Когда командиры отделений один за другим доложились, бросил резким, жестяным голосом:

– Огонь открывать самостоятельно по приближении противника к ориентиру один. Огнеметчиков это тоже касается! Траншеи перекрыть щитами. Как поняли?

– Принято, – вразнобой послышалось.

Александр поднял прислоненный к стене щит и положил сверху на окоп, оставив бойницу, достаточную для прицельной стрельбы. Чувства притупились, кроме тех, что потребны в бою. Ни рефлексий, ни лишних мыслей, ничего, что способно помешать делать дело. Он работал, потому что война для офицера – это его работа. Тяжелая, грязная, смертельно опасная, но профессионал делает, что должно, и получается это у него, как надо. Потому, что он профессионал.

– Не высовывайся! – буркнул наблюдателю, тот торопливо пригнулся и поправил ремень автомата. Александр опустил вниз бронестекло шлема, конница врага, несмотря на частый минометный обстрел с пронзительным визгом скакала на врага. Копья латники сломали при сшибке с казахами, но и тяжелые сабли вместе со стрелами и примитивными пистолетами при стрельбе в упор могли принести нешуточные проблемы. Племенные, откормленные на зерне кони перешли на быстрый галоп.

Сенге давно заметил откуда летели поразившие столь многих товарищей снаряды и горел жаждой мести.

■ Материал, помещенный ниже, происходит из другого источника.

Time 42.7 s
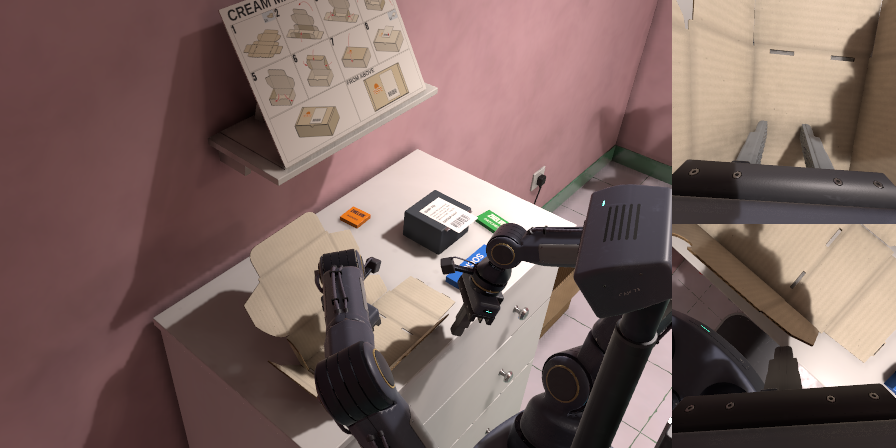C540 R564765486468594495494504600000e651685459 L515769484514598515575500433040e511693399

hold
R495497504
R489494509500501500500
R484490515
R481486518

Сейчас жалкие черви, посмевшие противиться джунгарам, получат достойное возмездие! Рекой потечет кровь нечестивых!

До длинных ям, куда спрятались от праведного гнева ойрат (самоназвание джунгар) убийцы, оставались считанные мгновения скачки, когда жеребец под Сенге споткнулся и с жалобным ржанием полетел оземь. Страшный удар о землю и боль в затылке почти вырвали сознание из тела. Во рту железистый вкус крови, глаза заливала кровь, мешая видеть небо. Родное небо Великой Степи. «Все», – с облегчением скользнула мысль. А потом только черная пустота.

Лошади, достигшие рубежа колючей проволоки, на всем ходу падали оземь, поднимались на задние копыта, сбрасывая всадников или опрокидываясь. Давка, столпотворение и затор. Конское ржание, полное страдания и боли. Крики, вопли людей.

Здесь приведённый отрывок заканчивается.